From April 1, the Ministry of Health and Family Welfare will start treating a variety of medical devices as drugs. Included in the long list of the medical devices are condoms too, which will now undergo strict quality management systems and design controls.
The inclusion of condoms in the list of drugs might come across as a bit surprising. However, regulatory authorities, including the Health Ministry, consider condoms essential contraceptive devices, which provide vital protection from sexually transmitted diseases (STDs) as well.
They are considered the first line of defence for HIV and hence, they must be produced in a clean environment to minimise microbiological contamination of the product during manufacturing and packaging. Senior health officials point out that condoms contain lubricants and additives, and such products should not have toxic substances, which are likely to produce allergies, a reason why they need to be regulated.
USFDA considers condoms as medical devices
The need to treat condoms as medical devices and introduce quality regulations during their production is already an established practice by the US Food and Drug Administration (USFDA).

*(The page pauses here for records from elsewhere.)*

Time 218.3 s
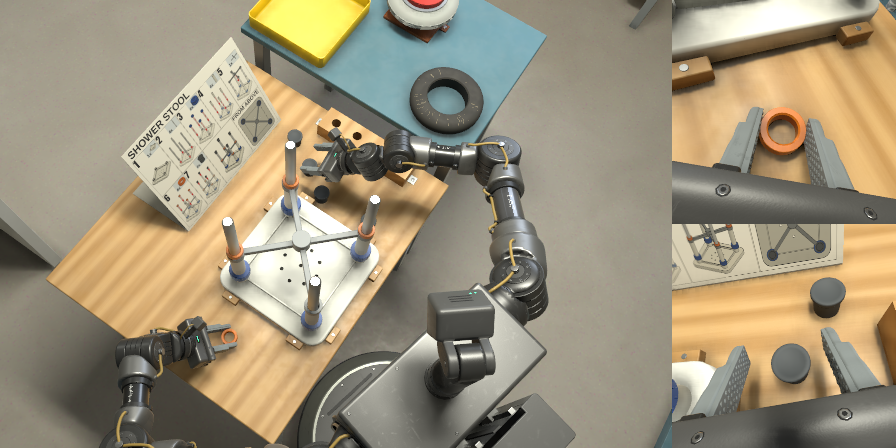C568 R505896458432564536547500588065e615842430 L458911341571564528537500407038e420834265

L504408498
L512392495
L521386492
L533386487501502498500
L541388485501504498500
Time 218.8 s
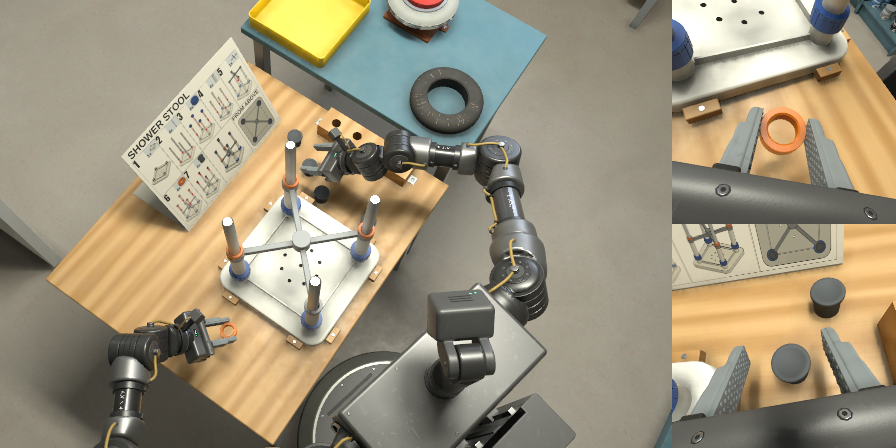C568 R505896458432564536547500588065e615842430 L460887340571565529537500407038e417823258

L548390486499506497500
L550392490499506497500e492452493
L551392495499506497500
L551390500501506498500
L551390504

The condoms (including imported ones) in the United States are randomly subjected to stringent manufacturing standards. The USFDA has relevant data and guidelines for the correct manufacturing practice for both male latex and female polyurethane condoms, which go a long way in preventing transmission of HIV and STDs.
Some of the other major medical devices that will now be regulated by the Health Ministry include stents, heart valves, tubal rings, surgical dressings, blood pressure monitors, glucometers, digital thermometer, X-ray machines etc.